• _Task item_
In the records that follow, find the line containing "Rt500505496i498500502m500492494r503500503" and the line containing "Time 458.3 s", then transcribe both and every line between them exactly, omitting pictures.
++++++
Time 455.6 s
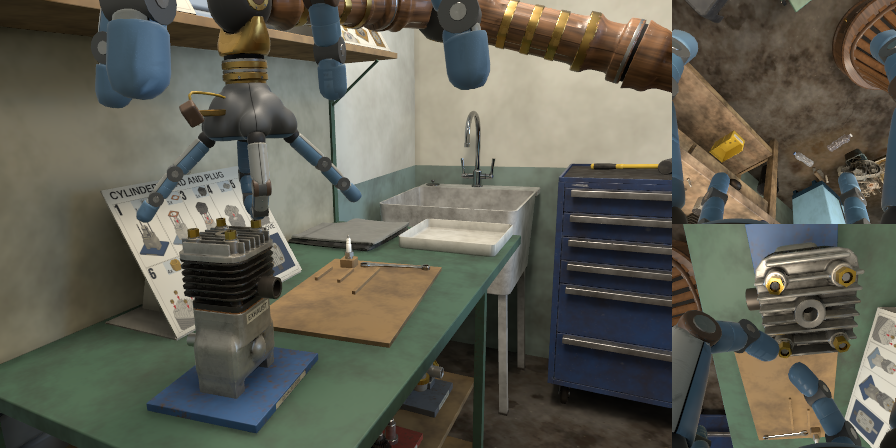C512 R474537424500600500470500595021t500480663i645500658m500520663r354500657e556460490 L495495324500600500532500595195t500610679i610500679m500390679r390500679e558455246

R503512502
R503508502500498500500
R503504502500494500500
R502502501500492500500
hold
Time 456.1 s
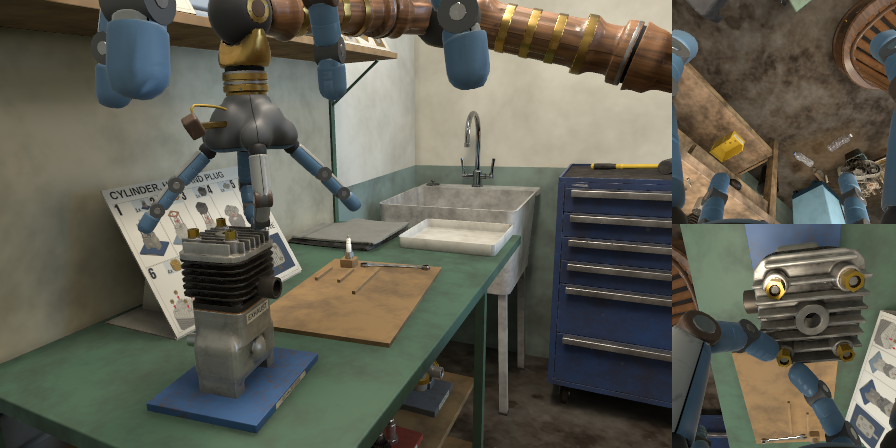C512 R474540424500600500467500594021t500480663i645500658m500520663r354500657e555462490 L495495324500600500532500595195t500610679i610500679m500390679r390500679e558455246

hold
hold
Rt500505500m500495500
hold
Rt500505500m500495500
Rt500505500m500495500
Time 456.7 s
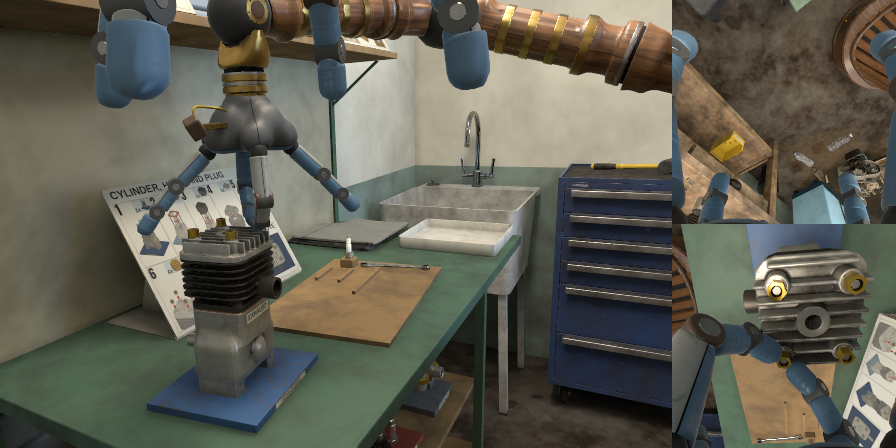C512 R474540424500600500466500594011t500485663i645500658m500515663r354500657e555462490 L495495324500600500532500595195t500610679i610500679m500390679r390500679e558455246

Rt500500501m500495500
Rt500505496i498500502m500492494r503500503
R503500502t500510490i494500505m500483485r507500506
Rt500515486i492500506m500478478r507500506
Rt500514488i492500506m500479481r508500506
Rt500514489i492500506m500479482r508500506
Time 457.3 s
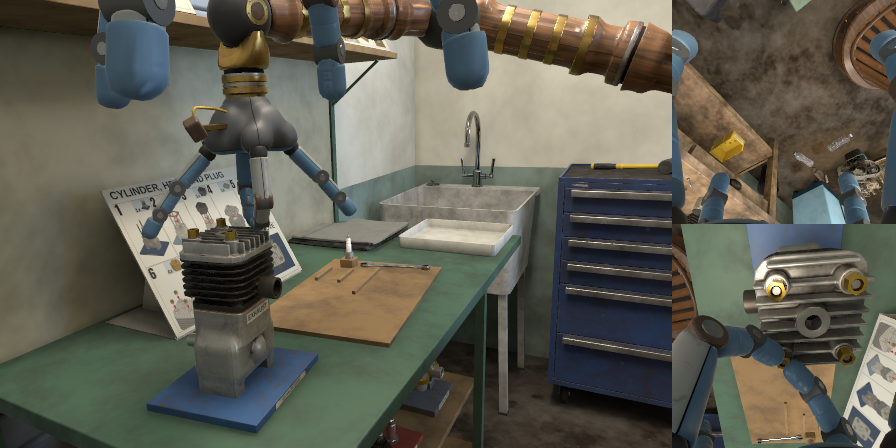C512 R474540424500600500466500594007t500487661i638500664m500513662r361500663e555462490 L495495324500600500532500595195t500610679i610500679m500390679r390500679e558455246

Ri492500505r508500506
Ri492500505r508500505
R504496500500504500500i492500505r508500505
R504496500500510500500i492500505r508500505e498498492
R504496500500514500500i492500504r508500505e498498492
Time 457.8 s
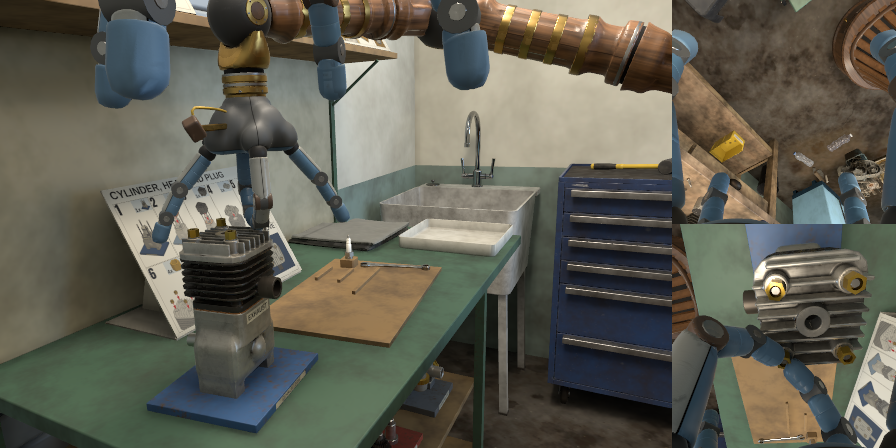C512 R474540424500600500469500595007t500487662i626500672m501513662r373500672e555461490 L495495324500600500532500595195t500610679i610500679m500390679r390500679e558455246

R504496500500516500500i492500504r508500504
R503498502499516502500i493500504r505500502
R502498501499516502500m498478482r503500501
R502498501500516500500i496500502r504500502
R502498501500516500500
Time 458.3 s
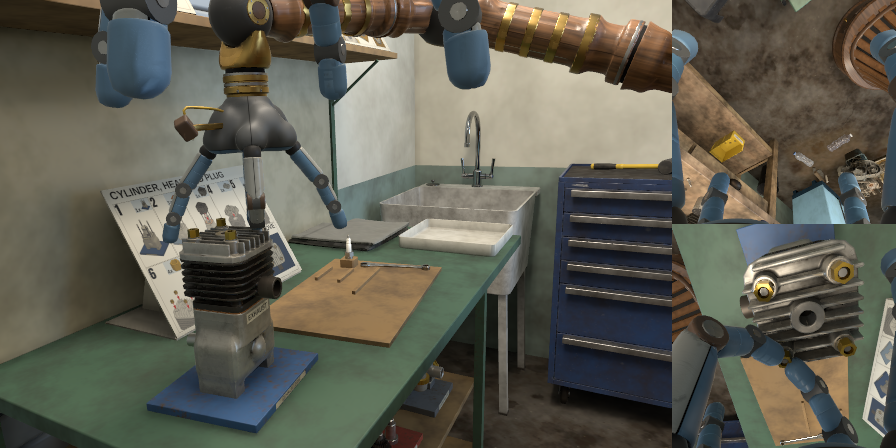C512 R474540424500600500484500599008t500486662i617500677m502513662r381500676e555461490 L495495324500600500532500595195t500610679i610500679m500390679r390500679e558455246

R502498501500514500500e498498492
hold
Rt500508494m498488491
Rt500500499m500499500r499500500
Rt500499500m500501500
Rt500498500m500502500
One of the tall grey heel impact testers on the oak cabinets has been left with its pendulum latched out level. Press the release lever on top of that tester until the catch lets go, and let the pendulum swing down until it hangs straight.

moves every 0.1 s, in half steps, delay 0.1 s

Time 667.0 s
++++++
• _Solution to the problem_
Rt500505496i498500502m500492494r503500503
R503500502t500510490i494500505m500483485r507500506
Rt500515486i492500506m500478478r507500506
Rt500514488i492500506m500479481r508500506
Rt500514489i492500506m500479482r508500506
Time 457.3 s
C512 R474540424500600500466500594007t500487661i638500664m500513662r361500663e555462490 L495495324500600500532500595195t500610679i610500679m500390679r390500679e558455246

Ri492500505r508500506
Ri492500505r508500505
R504496500500504500500i492500505r508500505
R504496500500510500500i492500505r508500505e498498492
R504496500500514500500i492500504r508500505e498498492
Time 457.8 s
C512 R474540424500600500469500595007t500487662i626500672m501513662r373500672e555461490 L495495324500600500532500595195t500610679i610500679m500390679r390500679e558455246

R504496500500516500500i492500504r508500504
R503498502499516502500i493500504r505500502
R502498501499516502500m498478482r503500501
R502498501500516500500i496500502r504500502
R502498501500516500500
Time 458.3 s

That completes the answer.